BRCA2 Das Double-Nickase-Plasmid (h) besteht aus einem aufeinander abgestimmten Plasmidpaar, das für die hochspezifische Bearbeitung des BRCA2-Lokus in human-Zelllinien entwickelt wurde. Jedes Plasmid exprimiert eine Cas9-D10A-Nickase und eine spezifische sgRNA, die auf entgegengesetzte DNA-Stränge innerhalb von BRCA2 abzielt. Wenn sie auf benachbarte Stellen auf entgegengesetzten DNA-Strängen gerichtet sind, erzeugen die beiden Nickasen versetzte Einzelstrang-Schnitte, die zusammen einen versetzten Doppelstrangbruch erzeugen, was eine koordinierte On-Target-Aktivität beider Guides erfordert. Der resultierende DNA-Bruch wird durch endogene zelluläre Reparaturwege behoben, meist durch nicht-homologe Endverknüpfung (NHEJ), was zu Insertionen oder Deletionen führt, die die BRCA2-Funktion stören. Durch die Notwendigkeit einer doppelten sgRNA-Bindung am Zielort erhöht der Doppel-Nick-Ansatz die Spezifität der Bearbeitung und bietet eine komplementäre CRISPR-Strategie für Anwendungen, bei denen eine zusätzliche Kontrolle über die Zielgenauigkeit gewünscht ist.
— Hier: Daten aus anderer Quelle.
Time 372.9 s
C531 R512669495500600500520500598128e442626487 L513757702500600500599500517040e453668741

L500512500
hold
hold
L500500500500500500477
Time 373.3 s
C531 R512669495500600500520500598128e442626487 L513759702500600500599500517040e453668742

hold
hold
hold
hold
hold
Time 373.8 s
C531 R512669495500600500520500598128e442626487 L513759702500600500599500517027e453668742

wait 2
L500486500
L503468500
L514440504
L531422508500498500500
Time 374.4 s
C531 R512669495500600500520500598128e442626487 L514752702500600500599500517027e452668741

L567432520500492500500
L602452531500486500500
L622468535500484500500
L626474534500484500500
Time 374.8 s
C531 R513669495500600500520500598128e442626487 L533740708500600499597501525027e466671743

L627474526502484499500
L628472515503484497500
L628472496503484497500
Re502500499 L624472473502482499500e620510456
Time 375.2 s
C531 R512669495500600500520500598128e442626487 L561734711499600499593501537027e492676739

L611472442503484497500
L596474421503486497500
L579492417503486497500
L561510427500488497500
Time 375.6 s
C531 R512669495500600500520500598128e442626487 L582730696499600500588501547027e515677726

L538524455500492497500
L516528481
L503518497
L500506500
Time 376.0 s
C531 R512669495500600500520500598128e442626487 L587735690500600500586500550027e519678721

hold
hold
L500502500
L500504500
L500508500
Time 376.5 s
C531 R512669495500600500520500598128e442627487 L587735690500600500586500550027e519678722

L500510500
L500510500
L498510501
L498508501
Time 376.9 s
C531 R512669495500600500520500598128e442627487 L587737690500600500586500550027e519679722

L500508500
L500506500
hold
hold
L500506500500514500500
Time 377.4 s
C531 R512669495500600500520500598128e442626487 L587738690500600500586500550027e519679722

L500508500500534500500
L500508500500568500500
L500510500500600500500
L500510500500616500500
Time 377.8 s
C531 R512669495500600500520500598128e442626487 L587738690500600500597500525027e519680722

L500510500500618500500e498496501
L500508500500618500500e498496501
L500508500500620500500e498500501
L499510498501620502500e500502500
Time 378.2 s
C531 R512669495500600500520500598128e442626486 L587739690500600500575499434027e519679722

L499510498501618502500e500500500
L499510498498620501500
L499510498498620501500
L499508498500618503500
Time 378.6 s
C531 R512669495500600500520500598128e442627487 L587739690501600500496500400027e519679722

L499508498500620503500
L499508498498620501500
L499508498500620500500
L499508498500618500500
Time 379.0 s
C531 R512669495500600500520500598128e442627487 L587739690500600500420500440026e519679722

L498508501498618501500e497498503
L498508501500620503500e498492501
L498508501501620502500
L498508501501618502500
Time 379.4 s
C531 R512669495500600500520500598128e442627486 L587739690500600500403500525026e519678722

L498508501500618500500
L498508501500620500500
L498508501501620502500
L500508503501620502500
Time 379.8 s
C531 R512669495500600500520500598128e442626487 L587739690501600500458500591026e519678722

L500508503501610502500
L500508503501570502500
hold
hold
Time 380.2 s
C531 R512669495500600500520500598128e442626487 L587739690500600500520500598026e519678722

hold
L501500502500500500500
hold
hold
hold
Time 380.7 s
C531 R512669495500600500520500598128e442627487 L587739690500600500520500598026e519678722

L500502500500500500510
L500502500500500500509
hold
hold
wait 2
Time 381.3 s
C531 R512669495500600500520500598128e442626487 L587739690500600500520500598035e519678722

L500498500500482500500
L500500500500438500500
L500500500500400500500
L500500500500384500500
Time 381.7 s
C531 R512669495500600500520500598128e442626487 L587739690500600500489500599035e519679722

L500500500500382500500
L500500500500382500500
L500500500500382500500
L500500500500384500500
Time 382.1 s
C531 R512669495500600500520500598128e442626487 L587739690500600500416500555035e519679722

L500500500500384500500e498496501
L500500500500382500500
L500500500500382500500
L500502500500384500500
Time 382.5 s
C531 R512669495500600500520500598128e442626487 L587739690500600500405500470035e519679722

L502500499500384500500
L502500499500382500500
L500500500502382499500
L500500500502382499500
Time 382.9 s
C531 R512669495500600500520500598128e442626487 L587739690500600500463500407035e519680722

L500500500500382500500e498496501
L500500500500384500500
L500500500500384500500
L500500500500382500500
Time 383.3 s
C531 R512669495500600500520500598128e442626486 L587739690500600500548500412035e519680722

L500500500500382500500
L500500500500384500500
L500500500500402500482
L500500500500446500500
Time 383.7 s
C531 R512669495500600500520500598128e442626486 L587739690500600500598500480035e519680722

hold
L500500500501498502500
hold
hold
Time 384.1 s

Um eine effiziente Identifizierung editierter Zellen zu unterstützen, kodiert ein Plasmid GFP zur fluoreszierenden Visualisierung transfizierter Populationen, während das Begleitplasmid ein Puromycin-Resistenzgen für die Antibiotika-Selektion trägt. Zusammen unterstützen diese Merkmale eine effiziente Anreicherung co-transfizierter Populationen und vereinfachen die Validierung von Klonen mit BRCA2-Störung.
Nur für Forschungszwecke. Nicht für diagnostische oder therapeutische Zwecke bestimmt.